South Korea’s leading biopharmaceutical company Celltrion Inc. reported a 23.74 percent rise in its operating profit for the third quarter ended September from the previous quarter, thanks to sales increase in Europe and the United States ahead the launch of new products.
Celltrion said in a regulatory filing on Wednesday that it raised 103.1 billion won ($89.1 million) in operating profit on a consolidated basis in the July-September period, up 23.6 percent from the previous quarter and 40.1 percent from the same period a year ago. Sales totaled 289.1 billion won, up 23 percent on quarter and 25.1 percent on year. Net profit fell 21.33 percent in the third quarter from the previous quarter to 61.6 billion won but was up 12.69 percent from a year ago.
Shares of Celltrion traded 0.51 percent higher at 197,500 won at 9:21 a.m. on Thursday.
Celltrion attributed stellar third-quarter performance to a rise in sales of products across the board, in particular in Europe ahead of the early launch of new drug Remsima SC, a subcutaneous injection type of antibody biosimilar Remsima, as well as in the U.S. ahead of the launch of blood cancer treatment Truxima.
Unlike Remsima – in which patients need to stay hours in a hospital to receive intravenous injection – Remsima SC can be directly injected beneath the skin at home, enhancing overall convenience.
Celltrion applied for approval of the new antibody drug from European Medicines Agency (EMA) under the bio-better category which is between a biosimilar or copy drug and new drug, and received positive opinion from the Committee for Medicinal Products for Human Use of the EMA for the subcutaneous-type Remsima in September. Celltrion expects to receive final approval for Remsima SC from EMA this year.
Remsima and Truxima
The reference medicine, or original drug for Remsima, is Remicade marketed by Janssen under U.S.-based Johnson & Johnson. The drug is used to treat inflammatory bowel disease and rheumatoid arthritis.
Celltrion is also expected to begin the sale of Truxima in the U.S. this year after receiving approval from the Food and Drug Administration in November last year. Truxima, a biosimilar to Rituxan, has already expanded market share in Europe after its release in April 2017 thanks to its cheaper price tag.

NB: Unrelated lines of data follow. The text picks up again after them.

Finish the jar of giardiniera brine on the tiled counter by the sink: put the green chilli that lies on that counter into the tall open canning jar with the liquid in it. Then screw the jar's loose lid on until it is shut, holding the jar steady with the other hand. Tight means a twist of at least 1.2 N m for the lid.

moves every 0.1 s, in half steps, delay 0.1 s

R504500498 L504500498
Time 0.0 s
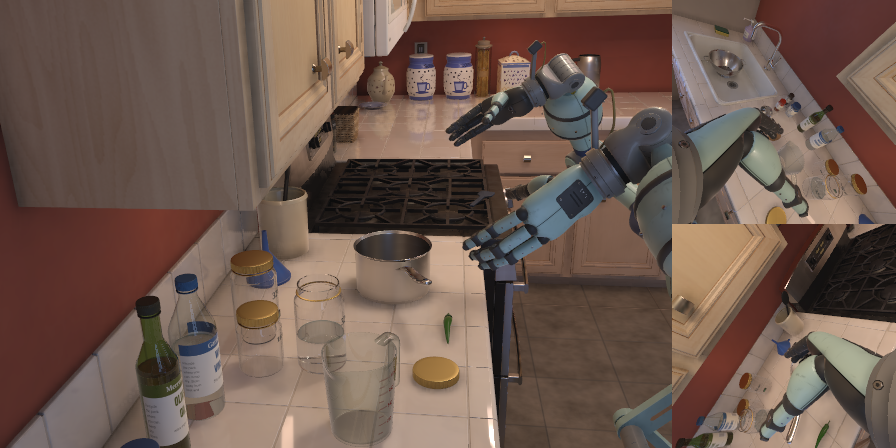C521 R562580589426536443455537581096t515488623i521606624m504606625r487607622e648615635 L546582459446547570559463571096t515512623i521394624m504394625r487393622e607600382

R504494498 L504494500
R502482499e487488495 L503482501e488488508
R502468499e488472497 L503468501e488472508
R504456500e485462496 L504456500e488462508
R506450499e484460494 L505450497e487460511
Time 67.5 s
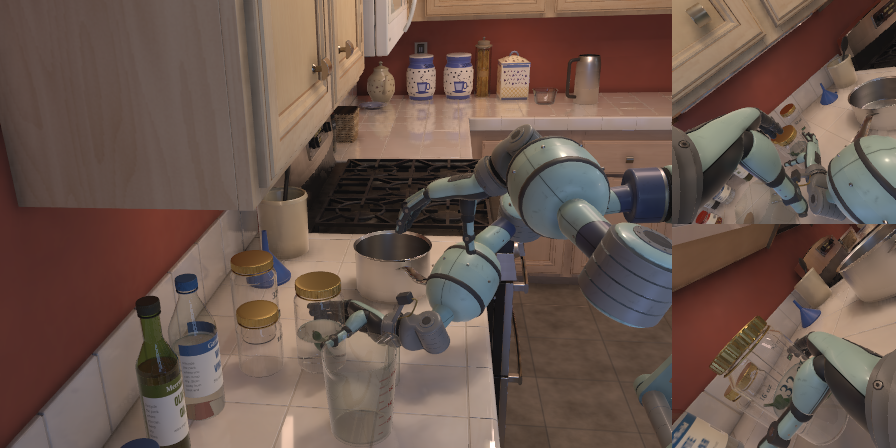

Celltrion earlier revealed an aggressive goal to release at least one biosimilar every year until 2030 to become a global top-tier player in terms of portfolio and sales growth.
The biopharmaceutical company is currently engaged in global clinical trials for CT-P16, a colorectal cancer treatment and an Avastin biosimilar; CT-P17, an autoimmune disease treatment and Humira biosimilar; and CT-P39, an asthma treatment and Xolair biosimilar. The company is also in the process of developing cell strains and processing of more than 15 biosimilar products.